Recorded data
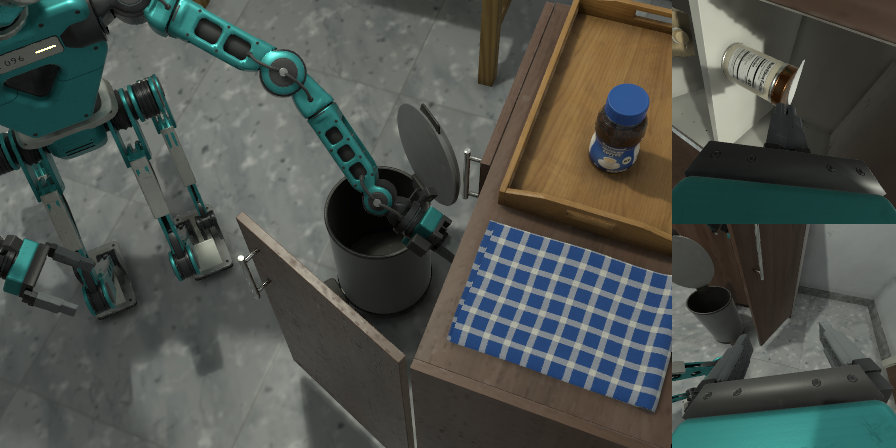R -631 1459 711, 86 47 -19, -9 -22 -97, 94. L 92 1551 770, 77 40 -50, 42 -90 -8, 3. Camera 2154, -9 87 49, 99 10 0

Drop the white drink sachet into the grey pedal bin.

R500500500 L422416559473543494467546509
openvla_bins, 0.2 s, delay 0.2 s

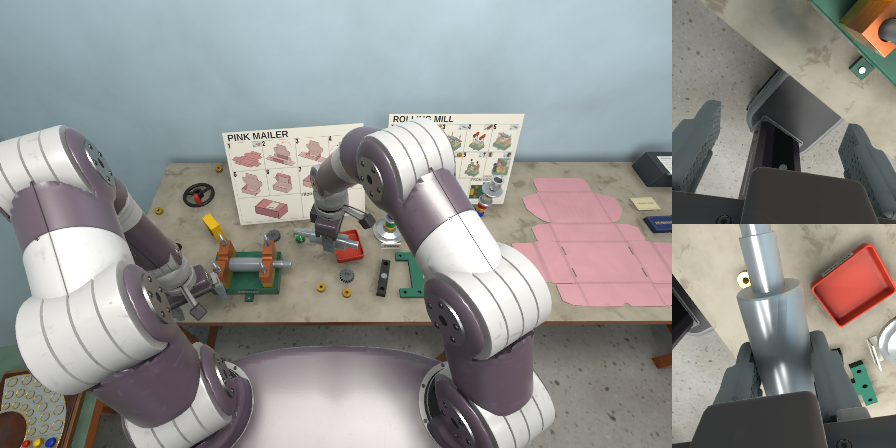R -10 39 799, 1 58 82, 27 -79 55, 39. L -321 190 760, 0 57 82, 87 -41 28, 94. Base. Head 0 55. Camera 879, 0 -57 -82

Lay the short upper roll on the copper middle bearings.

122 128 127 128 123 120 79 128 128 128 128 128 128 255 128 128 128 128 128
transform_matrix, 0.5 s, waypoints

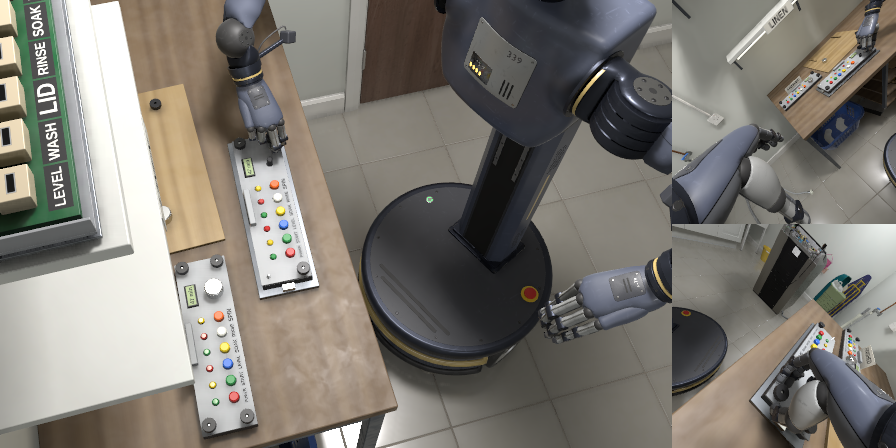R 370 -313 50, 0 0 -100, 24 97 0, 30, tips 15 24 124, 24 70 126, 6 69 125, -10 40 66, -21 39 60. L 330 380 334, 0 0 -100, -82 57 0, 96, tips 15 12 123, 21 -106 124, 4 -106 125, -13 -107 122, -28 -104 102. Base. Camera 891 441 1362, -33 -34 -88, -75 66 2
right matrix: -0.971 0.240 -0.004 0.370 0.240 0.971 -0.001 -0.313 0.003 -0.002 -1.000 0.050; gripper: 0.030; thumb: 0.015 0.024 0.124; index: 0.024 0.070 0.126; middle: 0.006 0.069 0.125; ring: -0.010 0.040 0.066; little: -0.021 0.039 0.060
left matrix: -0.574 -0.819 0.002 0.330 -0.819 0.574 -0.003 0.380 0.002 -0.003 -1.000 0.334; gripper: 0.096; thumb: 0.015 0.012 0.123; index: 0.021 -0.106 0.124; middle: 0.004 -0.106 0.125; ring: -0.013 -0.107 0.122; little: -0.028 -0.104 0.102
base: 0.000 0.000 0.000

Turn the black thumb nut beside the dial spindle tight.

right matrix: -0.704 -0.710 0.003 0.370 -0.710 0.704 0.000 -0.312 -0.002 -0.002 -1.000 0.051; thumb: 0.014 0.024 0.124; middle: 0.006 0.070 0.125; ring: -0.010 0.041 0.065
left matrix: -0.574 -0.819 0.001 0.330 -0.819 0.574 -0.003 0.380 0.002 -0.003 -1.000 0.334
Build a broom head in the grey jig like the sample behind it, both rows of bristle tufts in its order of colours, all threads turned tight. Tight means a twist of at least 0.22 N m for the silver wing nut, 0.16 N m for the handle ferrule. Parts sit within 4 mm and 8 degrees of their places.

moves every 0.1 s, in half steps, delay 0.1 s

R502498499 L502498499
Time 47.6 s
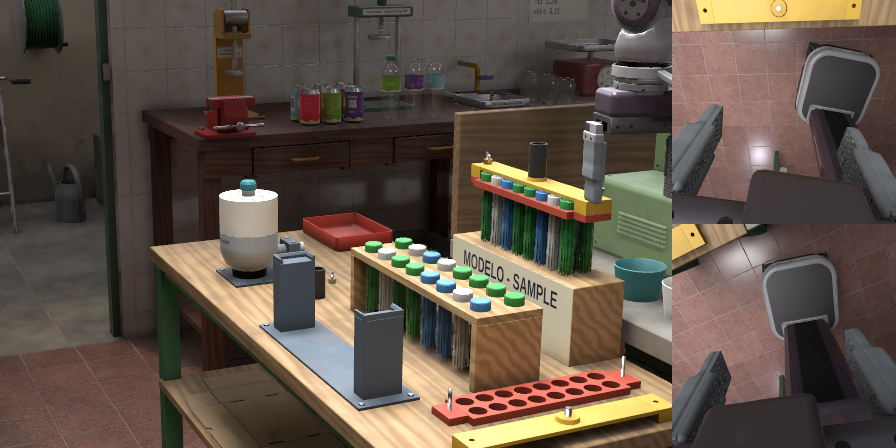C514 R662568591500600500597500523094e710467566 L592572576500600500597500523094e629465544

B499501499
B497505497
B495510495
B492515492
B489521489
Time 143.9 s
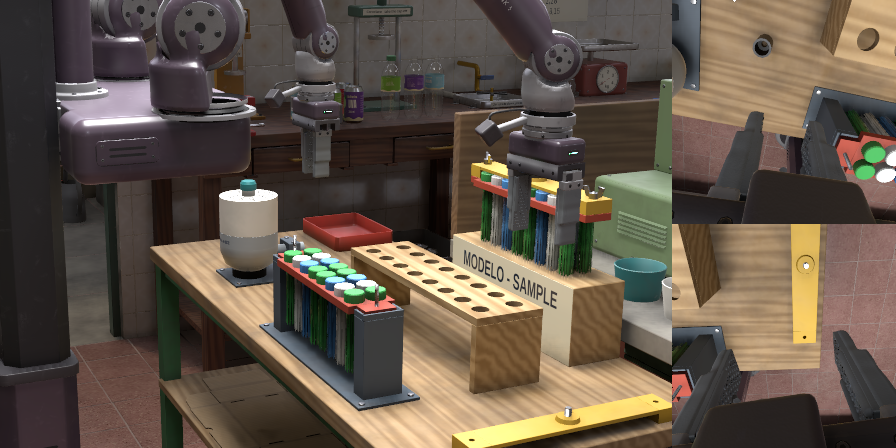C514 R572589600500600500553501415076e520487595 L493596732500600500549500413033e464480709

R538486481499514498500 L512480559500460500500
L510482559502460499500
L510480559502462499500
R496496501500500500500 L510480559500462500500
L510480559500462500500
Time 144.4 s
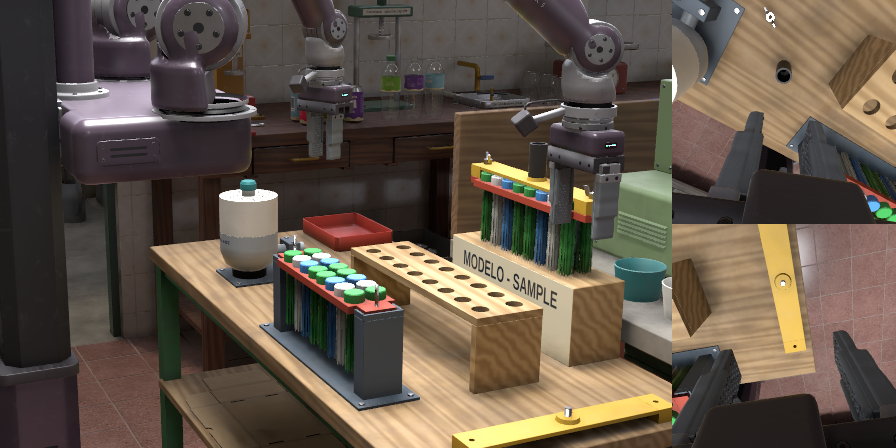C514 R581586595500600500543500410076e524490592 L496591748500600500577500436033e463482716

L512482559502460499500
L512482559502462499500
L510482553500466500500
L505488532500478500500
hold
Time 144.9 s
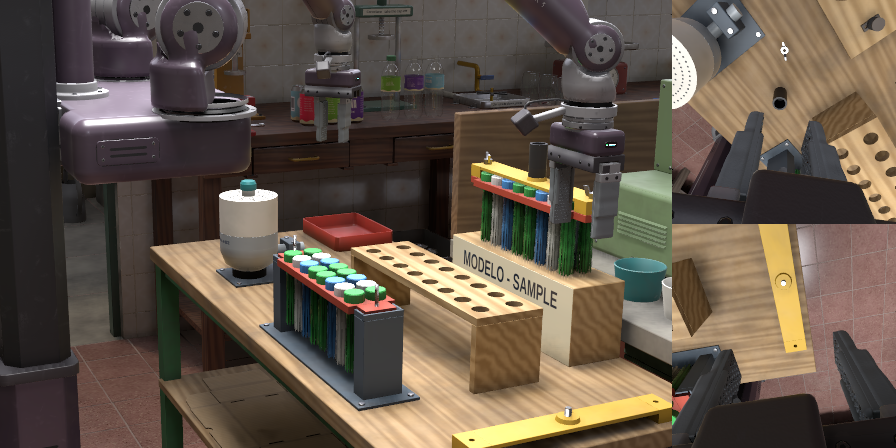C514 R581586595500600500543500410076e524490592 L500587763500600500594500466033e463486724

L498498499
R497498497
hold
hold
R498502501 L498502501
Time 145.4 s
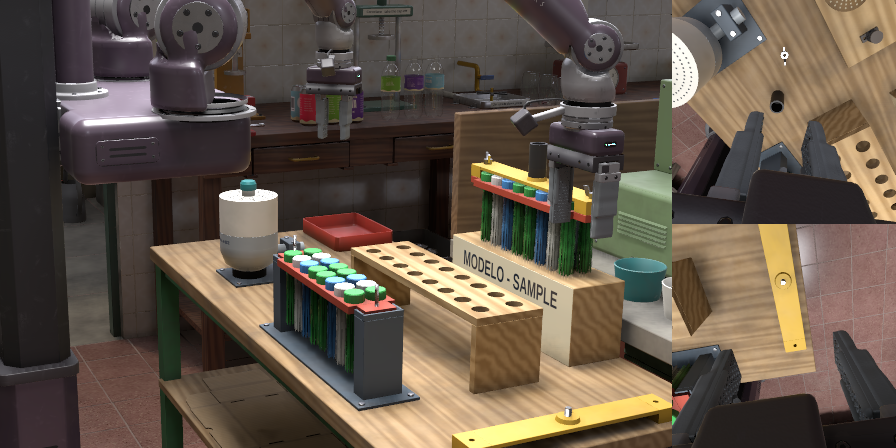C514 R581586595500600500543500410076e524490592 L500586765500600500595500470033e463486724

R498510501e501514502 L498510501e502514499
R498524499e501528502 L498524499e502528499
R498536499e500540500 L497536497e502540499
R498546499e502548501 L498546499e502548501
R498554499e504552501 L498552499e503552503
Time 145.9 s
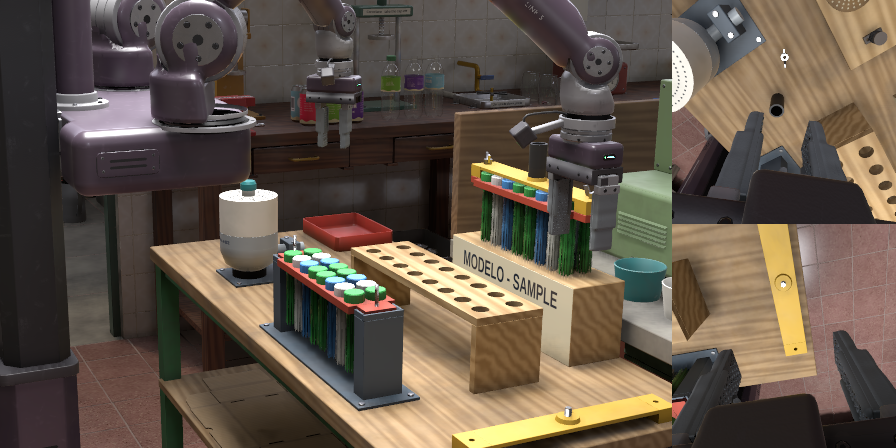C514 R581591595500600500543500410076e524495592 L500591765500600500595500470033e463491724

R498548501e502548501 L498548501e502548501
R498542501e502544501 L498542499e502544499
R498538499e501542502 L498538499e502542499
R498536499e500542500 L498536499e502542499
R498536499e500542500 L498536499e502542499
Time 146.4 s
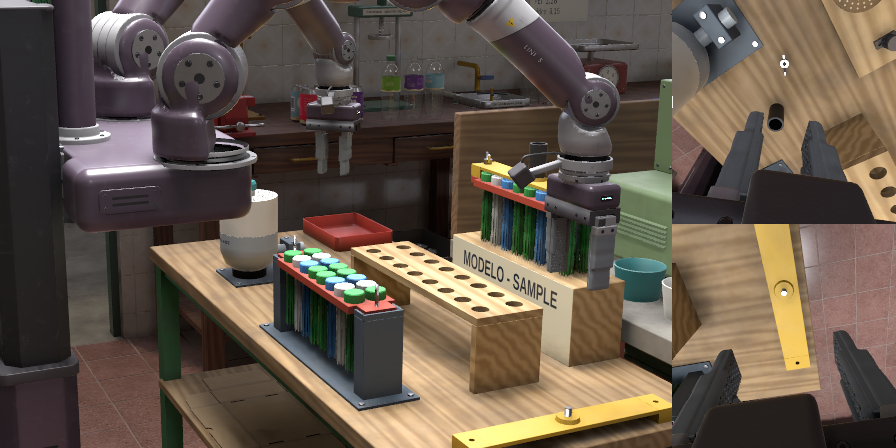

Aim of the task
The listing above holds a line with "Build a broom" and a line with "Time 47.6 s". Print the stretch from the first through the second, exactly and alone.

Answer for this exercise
Build a broom head in the grey jig like the sample behind it, both rows of bristle tufts in its order of colours, all threads turned tight. Tight means a twist of at least 0.22 N m for the silver wing nut, 0.16 N m for the handle ferrule. Parts sit within 4 mm and 8 degrees of their places.

moves every 0.1 s, in half steps, delay 0.1 s

R502498499 L502498499
Time 47.6 s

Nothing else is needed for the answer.